Do I have google fiber with one of those fancy 37 antenna routers? I could easily be blasting 100mbs upstream without noticing because nearly all the traffic I care about is downstream.
ISPs should implement BCP38 (prevention of spoofed traffic originating from their networks, in short) but when a device is compromised, it doesn't necessarily have to spoof traffic at all.
ISPs have thin margins, and get paid to push bits. DDoS mitigation services are extremely expensive not because they are complex or novel but because they require significant resources (both in hardware and in software expertise).
If manufacturers are going to sling "shit" and we can't hold them accountable; consumers are going to buy the polished turds and we can't prevent them plugging it into their networks; and ISPs have little to zero incentive or ability to "filter out the bad traffic" then we're basically looking at a 5-10 year span of increasingly detrimental, expensive, and effective denial of service attacks.
Why aren't the major backhaul providers like L3 forcing this as part of their pass through agreements? If the ISP cannot invest enough to follow the simplest of best practices then why do they allow them to connect? Seem dangerous for the backbone people.
because none of them can and none of them have a financial interest to do so.
Default free providers such at NTT, GTT, Zayo/AboveNet, Level3/Global Crossing, ATT, CenturyLink/Qwest, Deutsche Telekom, Vodafone/Cable & Wireless, and others commonly (but incorrectly) known as Tier 1/"backbone" providers peer with other networks in a settlement free (no money is exchanged, or, on an accounting basis, everything zeros out) fashion because they are "peers" in the strictest sense: same size, same reach, same markets (mostly...)
How are these devices being accessed despite most houses having a router with a firewall? I thought IPv4, being so limited in possible IPs, pretty much forced everyone to use a router for NAT? So would mean unless these people who have these devices did something really dumb, they should be behind a firewll, no?
Why are these devices being exposed to the internet?
Intentional holes in the NAT so they can review them remotely. Then there are security nightmares like UPNP where it automatically opens a hole in the firewall.

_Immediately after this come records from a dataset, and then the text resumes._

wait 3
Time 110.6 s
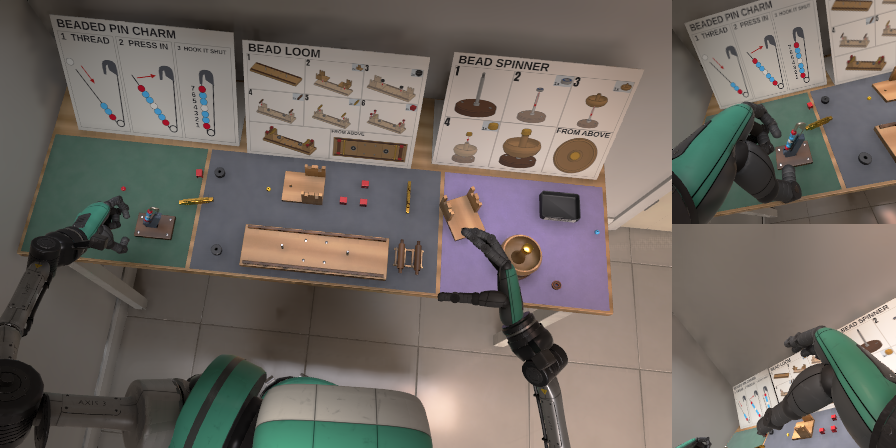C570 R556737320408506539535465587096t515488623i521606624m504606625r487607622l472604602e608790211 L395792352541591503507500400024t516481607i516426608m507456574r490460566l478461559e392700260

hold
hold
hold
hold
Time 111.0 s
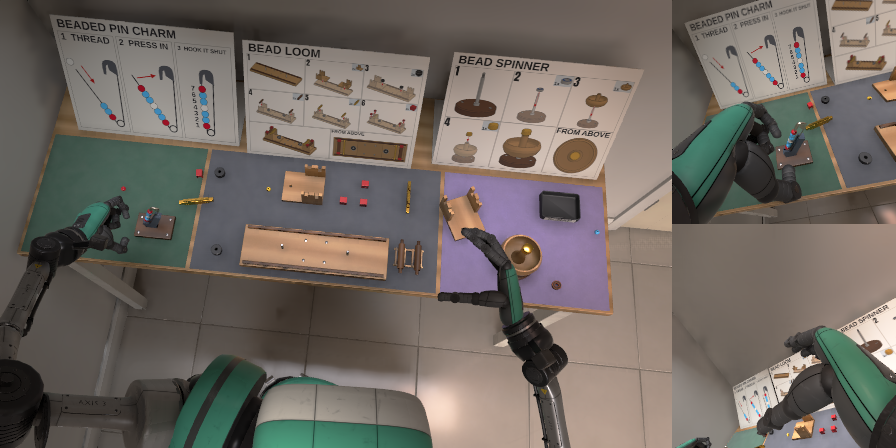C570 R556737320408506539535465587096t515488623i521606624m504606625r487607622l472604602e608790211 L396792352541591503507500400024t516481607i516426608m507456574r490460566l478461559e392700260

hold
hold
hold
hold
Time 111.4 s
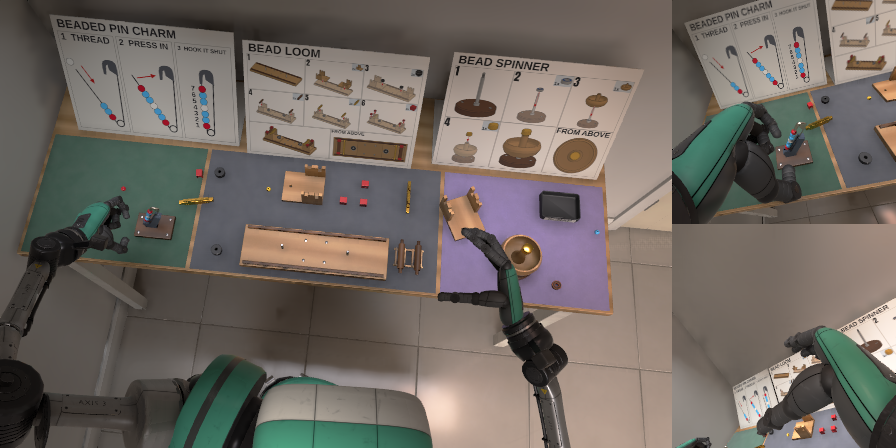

Lastly, even if you're behind a firewall you're still not safe. For example DNS rebinding attacks. The least secure device on your network gets hacked, the attackers then use it to scan and exploit devices on the LAN. In the enterprise I avoid this by putting different classes of devices on different VLANs, but this comes with the side effect of being very expensive hardware wise and not easy for the average user to manage.
Many home routers are horrifically insecure with numerous remote vulnerabilities. Many IoT devices have vulnerable and accessible interfaces locally and externally.
I didn't mean to imply that a NAT was a firewall. Most home routers, which are for NAT (mostly) come with a firewall. Albeit a basic one, it still comes with one.
Whatever benefit link local addresses offer can be realized today by not assigning a gateway. I think it's a long shot to hope that future devices will deliberately try to not be globally connected.
IoT security is still so nascent that most vendors in it arent really spending much time architecting a secure layer. Frankly they don't really care if their products get co-opted for a DDOS attack. There's no harm to their customer. This will be a huge problem as time goes on.
"Please don't roll your own security" isn't much of an option when many of these things are running on custom stuff from the ground up. But, I doubt many will pay for a secure foundation to run on... Makes me wonder if the windows for IoT has any promise.
I guess my uninformed concern is… if I write an app that has an interface that manages a device that is suddenly embroiled in a class-action lawsuit, what are the chances that I'd be sucked into that lawsuit?
It's scary to think about the potential for leveraging IoT devices for DDoS attacks. Your dishwasher, fridge, thermostat, mattress, chairs could all be partipants without you even knowing.